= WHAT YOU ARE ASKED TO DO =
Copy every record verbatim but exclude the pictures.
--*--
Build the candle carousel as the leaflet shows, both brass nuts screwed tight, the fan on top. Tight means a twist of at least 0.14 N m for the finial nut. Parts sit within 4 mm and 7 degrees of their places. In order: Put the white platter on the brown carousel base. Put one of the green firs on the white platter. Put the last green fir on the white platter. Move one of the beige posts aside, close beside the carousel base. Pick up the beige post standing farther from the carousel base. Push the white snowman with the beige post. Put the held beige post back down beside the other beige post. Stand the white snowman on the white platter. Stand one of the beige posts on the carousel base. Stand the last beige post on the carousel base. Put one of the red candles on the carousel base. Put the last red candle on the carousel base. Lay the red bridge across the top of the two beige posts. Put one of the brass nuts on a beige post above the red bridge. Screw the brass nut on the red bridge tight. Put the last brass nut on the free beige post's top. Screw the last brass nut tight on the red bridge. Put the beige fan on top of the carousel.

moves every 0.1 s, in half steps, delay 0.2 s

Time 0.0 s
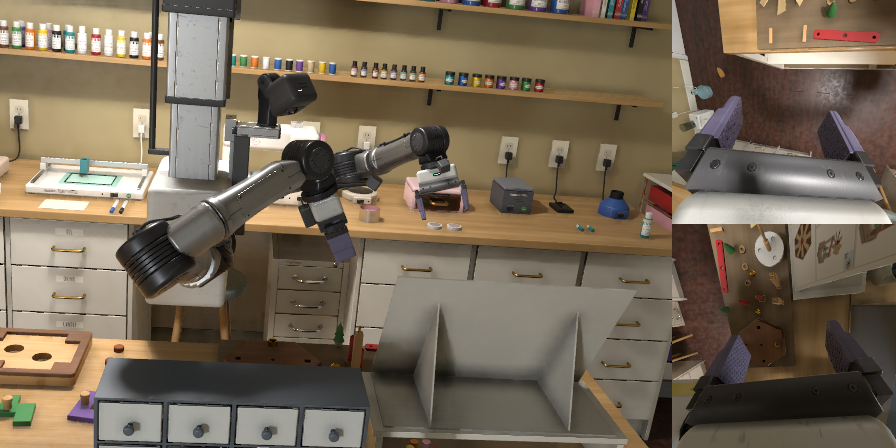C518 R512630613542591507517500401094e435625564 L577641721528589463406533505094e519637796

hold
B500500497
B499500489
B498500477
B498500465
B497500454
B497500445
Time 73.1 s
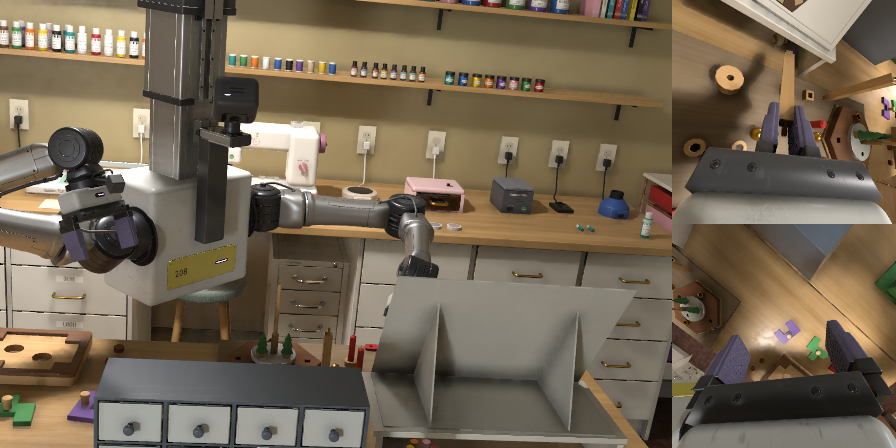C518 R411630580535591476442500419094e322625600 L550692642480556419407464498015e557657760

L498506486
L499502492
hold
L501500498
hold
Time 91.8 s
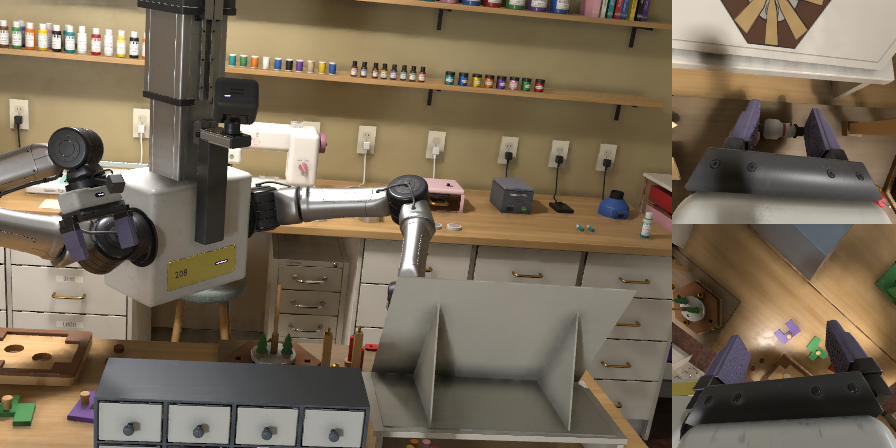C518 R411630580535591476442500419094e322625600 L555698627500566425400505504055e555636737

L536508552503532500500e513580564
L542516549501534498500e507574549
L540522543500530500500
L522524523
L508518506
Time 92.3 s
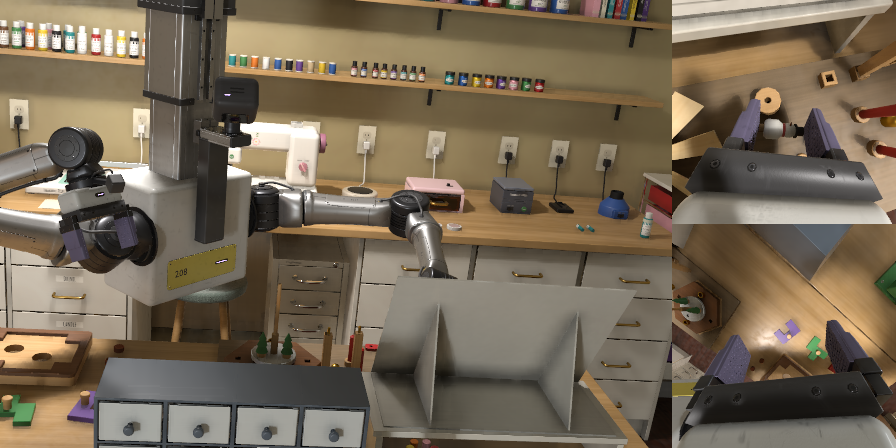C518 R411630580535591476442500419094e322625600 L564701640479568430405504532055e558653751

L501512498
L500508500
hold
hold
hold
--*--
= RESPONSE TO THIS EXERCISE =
Build the candle carousel as the leaflet shows, both brass nuts screwed tight, the fan on top. Tight means a twist of at least 0.14 N m for the finial nut. Parts sit within 4 mm and 7 degrees of their places. In order: Put the white platter on the brown carousel base. Put one of the green firs on the white platter. Put the last green fir on the white platter. Move one of the beige posts aside, close beside the carousel base. Pick up the beige post standing farther from the carousel base. Push the white snowman with the beige post. Put the held beige post back down beside the other beige post. Stand the white snowman on the white platter. Stand one of the beige posts on the carousel base. Stand the last beige post on the carousel base. Put one of the red candles on the carousel base. Put the last red candle on the carousel base. Lay the red bridge across the top of the two beige posts. Put one of the brass nuts on a beige post above the red bridge. Screw the brass nut on the red bridge tight. Put the last brass nut on the free beige post's top. Screw the last brass nut tight on the red bridge. Put the beige fan on top of the carousel.

moves every 0.1 s, in half steps, delay 0.2 s

Time 0.0 s
C518 R512630613542591507517500401094e435625564 L577641721528589463406533505094e519637796

hold
B500500497
B499500489
B498500477
B498500465
B497500454
B497500445
Time 73.1 s
C518 R411630580535591476442500419094e322625600 L550692642480556419407464498015e557657760

L498506486
L499502492
hold
L501500498
hold
Time 91.8 s
C518 R411630580535591476442500419094e322625600 L555698627500566425400505504055e555636737

L536508552503532500500e513580564
L542516549501534498500e507574549
L540522543500530500500
L522524523
L508518506
Time 92.3 s
C518 R411630580535591476442500419094e322625600 L564701640479568430405504532055e558653751

L501512498
L500508500
hold
hold
hold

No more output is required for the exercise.